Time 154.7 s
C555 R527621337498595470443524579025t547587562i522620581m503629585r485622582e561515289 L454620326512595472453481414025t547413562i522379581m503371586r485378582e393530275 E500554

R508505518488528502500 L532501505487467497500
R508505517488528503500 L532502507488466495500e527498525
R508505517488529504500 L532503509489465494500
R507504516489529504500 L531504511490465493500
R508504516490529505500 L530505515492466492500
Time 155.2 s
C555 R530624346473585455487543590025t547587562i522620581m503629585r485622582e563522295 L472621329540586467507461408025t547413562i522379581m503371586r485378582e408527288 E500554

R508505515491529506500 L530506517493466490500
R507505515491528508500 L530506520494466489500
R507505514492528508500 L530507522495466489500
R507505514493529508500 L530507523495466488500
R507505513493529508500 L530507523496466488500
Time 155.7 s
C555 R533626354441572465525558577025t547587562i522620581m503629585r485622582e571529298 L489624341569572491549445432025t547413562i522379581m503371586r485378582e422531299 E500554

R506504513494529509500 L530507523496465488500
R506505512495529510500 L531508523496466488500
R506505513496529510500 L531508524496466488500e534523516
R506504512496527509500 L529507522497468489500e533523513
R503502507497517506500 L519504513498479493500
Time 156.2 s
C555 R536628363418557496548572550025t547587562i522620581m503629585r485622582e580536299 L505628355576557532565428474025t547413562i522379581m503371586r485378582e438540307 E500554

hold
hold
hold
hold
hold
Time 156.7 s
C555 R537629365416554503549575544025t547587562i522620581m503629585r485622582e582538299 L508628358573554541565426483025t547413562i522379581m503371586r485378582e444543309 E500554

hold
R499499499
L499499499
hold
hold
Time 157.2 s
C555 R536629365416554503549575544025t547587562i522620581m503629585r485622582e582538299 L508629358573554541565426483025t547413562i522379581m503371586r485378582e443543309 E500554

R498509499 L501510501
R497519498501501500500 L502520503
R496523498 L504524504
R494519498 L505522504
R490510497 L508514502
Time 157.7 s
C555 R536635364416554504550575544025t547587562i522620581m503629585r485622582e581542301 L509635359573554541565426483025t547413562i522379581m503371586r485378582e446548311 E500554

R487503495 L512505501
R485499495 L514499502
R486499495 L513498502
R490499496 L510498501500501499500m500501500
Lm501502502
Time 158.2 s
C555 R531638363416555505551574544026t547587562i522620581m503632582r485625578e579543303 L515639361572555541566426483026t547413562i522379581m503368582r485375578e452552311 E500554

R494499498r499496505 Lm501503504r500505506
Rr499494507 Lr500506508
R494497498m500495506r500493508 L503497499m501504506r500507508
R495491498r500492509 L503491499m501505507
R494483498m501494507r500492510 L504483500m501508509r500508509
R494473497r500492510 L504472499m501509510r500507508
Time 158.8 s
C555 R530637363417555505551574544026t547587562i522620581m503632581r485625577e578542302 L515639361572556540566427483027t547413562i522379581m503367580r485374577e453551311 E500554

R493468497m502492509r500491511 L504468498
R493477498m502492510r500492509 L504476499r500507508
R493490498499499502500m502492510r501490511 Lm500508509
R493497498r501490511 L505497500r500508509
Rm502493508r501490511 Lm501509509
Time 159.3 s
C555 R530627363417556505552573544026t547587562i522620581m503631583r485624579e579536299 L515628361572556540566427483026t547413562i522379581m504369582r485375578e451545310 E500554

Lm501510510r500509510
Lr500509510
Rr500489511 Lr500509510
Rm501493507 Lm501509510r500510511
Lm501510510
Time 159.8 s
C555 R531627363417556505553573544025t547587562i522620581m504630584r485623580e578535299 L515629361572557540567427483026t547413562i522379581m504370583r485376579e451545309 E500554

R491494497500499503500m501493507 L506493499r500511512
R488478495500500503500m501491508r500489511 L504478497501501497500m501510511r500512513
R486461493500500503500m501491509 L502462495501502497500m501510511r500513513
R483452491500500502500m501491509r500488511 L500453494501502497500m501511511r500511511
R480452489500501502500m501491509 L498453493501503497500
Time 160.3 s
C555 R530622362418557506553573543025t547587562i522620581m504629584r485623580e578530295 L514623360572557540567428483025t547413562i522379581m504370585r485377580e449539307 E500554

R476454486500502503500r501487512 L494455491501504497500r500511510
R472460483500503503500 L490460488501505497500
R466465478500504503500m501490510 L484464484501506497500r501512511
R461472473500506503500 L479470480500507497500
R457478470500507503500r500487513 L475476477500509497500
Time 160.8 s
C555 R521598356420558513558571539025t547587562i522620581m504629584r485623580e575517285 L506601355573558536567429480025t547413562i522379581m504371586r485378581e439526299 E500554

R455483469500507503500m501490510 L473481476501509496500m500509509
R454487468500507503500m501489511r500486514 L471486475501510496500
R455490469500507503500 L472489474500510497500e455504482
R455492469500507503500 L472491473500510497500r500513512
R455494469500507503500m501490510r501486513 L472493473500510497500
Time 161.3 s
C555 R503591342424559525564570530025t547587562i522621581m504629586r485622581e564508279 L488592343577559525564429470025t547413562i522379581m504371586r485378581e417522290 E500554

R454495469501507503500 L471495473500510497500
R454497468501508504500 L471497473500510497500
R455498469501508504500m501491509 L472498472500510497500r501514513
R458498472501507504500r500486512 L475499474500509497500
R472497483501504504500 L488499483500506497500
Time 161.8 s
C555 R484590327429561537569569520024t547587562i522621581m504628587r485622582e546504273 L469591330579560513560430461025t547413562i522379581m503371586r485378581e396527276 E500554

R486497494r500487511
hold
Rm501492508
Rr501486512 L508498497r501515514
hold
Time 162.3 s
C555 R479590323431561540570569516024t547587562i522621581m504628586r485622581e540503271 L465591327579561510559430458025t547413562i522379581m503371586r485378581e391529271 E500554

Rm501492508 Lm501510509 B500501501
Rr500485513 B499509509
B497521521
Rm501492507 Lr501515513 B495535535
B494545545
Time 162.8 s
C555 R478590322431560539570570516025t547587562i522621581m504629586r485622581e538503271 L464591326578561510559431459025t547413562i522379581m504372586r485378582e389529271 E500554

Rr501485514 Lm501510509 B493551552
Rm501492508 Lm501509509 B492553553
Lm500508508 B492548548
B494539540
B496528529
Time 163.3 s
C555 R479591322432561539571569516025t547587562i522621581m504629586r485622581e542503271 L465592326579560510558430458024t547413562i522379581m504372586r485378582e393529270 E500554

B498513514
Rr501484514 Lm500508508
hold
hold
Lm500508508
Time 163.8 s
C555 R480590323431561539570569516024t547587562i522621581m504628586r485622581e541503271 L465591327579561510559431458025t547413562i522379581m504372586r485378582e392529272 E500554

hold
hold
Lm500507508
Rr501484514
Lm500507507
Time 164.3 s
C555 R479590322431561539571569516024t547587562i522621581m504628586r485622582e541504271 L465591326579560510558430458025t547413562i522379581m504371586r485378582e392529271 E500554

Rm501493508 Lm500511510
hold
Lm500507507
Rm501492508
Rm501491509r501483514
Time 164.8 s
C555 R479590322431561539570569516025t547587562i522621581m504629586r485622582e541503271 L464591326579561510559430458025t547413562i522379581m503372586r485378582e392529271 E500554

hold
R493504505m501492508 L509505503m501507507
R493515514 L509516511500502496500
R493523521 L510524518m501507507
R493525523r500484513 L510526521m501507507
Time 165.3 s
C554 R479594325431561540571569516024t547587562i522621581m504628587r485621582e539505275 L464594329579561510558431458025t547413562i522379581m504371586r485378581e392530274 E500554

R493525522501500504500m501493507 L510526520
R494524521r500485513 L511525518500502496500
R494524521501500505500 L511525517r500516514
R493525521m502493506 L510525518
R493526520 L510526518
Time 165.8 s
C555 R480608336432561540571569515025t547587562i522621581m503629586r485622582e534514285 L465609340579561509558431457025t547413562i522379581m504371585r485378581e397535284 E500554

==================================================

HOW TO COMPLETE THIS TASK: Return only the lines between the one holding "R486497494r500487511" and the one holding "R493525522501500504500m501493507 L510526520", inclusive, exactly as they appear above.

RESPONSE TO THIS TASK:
R486497494r500487511
hold
Rm501492508
Rr501486512 L508498497r501515514
hold
Time 162.3 s
C555 R479590323431561540570569516024t547587562i522621581m504628586r485622581e540503271 L465591327579561510559430458025t547413562i522379581m503371586r485378581e391529271 E500554

Rm501492508 Lm501510509 B500501501
Rr500485513 B499509509
B497521521
Rm501492507 Lr501515513 B495535535
B494545545
Time 162.8 s
C555 R478590322431560539570570516025t547587562i522621581m504629586r485622581e538503271 L464591326578561510559431459025t547413562i522379581m504372586r485378582e389529271 E500554

Rr501485514 Lm501510509 B493551552
Rm501492508 Lm501509509 B492553553
Lm500508508 B492548548
B494539540
B496528529
Time 163.3 s
C555 R479591322432561539571569516025t547587562i522621581m504629586r485622581e542503271 L465592326579560510558430458024t547413562i522379581m504372586r485378582e393529270 E500554

B498513514
Rr501484514 Lm500508508
hold
hold
Lm500508508
Time 163.8 s
C555 R480590323431561539570569516024t547587562i522621581m504628586r485622581e541503271 L465591327579561510559431458025t547413562i522379581m504372586r485378582e392529272 E500554

hold
hold
Lm500507508
Rr501484514
Lm500507507
Time 164.3 s
C555 R479590322431561539571569516024t547587562i522621581m504628586r485622582e541504271 L465591326579560510558430458025t547413562i522379581m504371586r485378582e392529271 E500554

Rm501493508 Lm500511510
hold
Lm500507507
Rm501492508
Rm501491509r501483514
Time 164.8 s
C555 R479590322431561539570569516025t547587562i522621581m504629586r485622582e541503271 L464591326579561510559430458025t547413562i522379581m503372586r485378582e392529271 E500554

hold
R493504505m501492508 L509505503m501507507
R493515514 L509516511500502496500
R493523521 L510524518m501507507
R493525523r500484513 L510526521m501507507
Time 165.3 s
C554 R479594325431561540571569516024t547587562i522621581m504628587r485621582e539505275 L464594329579561510558431458025t547413562i522379581m504371586r485378581e392530274 E500554

R493525522501500504500m501493507 L510526520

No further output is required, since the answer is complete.